Дэн более не мог усидеть на месте. Поднялся. Но кабинет был маленький, а он — мужчина крупный, так что покружить по кабинету не было никакой возможности. Вот он и остался стоять, сунув руки в карманы.

— Вы можете сказать, что после того, как Хоффриц побил Реджину, она смогла вырваться из-под его влияния?

Мардж покачала головой:

— Даже после того, как Хоффрица вышибли из университета, Реджина приводила его в кампус на все мероприятия как своего кавалера.

Дэн вытаращился на нее.

— И он был ее единственным гостем на выпускном вечере.

— Святой боже!

— Им обоим страшно нравилось тыкать нас мордой в грязь.

— Этой девушке требовалась психологическая помощь.

— Да.

— Депрограммирование.

На добром лице психологини отразилась печаль.
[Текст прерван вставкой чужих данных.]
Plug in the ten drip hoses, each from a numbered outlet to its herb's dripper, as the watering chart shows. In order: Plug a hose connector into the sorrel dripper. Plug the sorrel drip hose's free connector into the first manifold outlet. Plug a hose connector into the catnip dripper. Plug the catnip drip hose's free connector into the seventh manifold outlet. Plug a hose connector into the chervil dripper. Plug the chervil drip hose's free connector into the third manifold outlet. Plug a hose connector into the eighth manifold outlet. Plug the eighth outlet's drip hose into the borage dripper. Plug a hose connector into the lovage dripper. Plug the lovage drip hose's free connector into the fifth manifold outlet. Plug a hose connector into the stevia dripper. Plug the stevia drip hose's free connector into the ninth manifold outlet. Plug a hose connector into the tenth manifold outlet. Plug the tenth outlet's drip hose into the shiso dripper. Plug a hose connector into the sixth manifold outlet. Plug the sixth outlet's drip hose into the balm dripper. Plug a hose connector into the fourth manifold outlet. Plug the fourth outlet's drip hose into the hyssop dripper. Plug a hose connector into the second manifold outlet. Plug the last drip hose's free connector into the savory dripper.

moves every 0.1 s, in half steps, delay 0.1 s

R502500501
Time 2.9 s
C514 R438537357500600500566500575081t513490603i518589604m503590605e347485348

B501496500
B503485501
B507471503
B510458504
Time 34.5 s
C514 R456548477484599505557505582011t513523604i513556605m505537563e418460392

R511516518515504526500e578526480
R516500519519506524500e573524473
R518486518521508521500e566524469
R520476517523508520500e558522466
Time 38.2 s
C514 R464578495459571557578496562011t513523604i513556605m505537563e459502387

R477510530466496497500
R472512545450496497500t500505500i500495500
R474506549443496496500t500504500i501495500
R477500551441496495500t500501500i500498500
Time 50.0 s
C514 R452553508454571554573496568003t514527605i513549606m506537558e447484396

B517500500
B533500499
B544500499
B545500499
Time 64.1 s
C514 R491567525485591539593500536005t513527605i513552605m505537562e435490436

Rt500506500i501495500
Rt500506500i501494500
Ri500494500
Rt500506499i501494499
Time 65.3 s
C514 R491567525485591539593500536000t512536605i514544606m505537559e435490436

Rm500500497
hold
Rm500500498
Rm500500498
Она сняла очки, будто они вдруг стали слишком тяжелыми, потерла усталые глаза.

Дэн хорошо представлял себе, что чувствует сейчас эта женщина. Она любила свою профессию, хорошо делала то, что умела, установила для себя высокие личные стандарты. У нее имелись принципы и идеалы. Она чутко прислушивалась к голосу совести, верила, что такие люди, как Хоффриц, позорили не только профессию, но и всех тех, кто работал рядом с ним.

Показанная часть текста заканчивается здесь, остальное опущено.